The evidence is still a little circumstantial but it points at the very least to a marked loosening of the slow-motion squeeze that has held the light metal since last November.

The most recent LME compliance reports—effective the close of business last Thursday since they are always back-dated two days—show two dominant long position holders on cash and tom/next. One is in the 30-40% band and one is in the 40-50% band. This is a marked change from the previous days, weeks and months, when one party was consistently in the 90% plus band, albeit occasionally teasing us with a shift down one band before the vice-like grip was re-applied.

It's impossible to infer from these LME reports whether the two current long-position holders include a reduced position by the original player. For reasons of confidentiality, the LME doesn't disclose just who is in which particular band.

However, the passage of the March prime date last week brought with it a marked loosening of the entire nearby market structure. Monday itself saw the spreads bid out, aggressively at times, with the result that the entire cash-to-3-months period widened to $30.50 backwardation at the close from Friday's $22 backwardation. Over the next 24-hour period the backwardation collapsed to "just" $6 back by Tuesday's close.

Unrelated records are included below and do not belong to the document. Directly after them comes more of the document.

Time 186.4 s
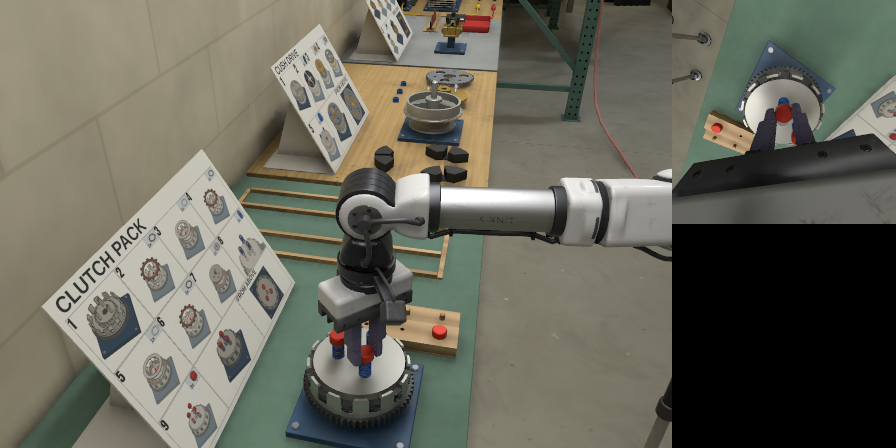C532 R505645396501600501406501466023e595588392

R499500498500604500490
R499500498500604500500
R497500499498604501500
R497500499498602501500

Thereafter, it moved to contango, albeit with pockets of tightness still evident as shorts looked to cover the gaps in their trading books. By Friday's close the period was valued at $9.50 contango with only the June-to-3-months period still in backwardation.

For some time there has been a lot of speculation on the London "street" that the dominant long had a built-in exit strategy via short positions accumulated on the March prime date. The evidence is not hard and fast that it has exited completely but, even assuming it is one of the reduced dominant longs in the LME's latest compliance report, it would mark a substantial letting-go of the nearby dates.

The shifts in the nearby market structure were the dominant driver of outright 3-month prices last week, notwithstanding the continued macro-economic ripples washing over the LME complex—a Chinese rate cut, more US sub-prime jitters and Thursday's dovish statement from the US Federal Reserve.

LME 3-month metal tried to build on its previous week's close at $2,812 but after an early sight of the $2,830 level, easing spreads undermined market sentiment and it fell back to $2,750 at Wednesday's close. The feel-good factor resulting from the Fed's statement—equity markets up, dollar down, gold and oil up—was worth only the briefest of rallies for aluminum. After a touching glance of the $2,800 level late Thursday it slipped again on Friday to close the week out at $2,763—a week-to-week loss of $51.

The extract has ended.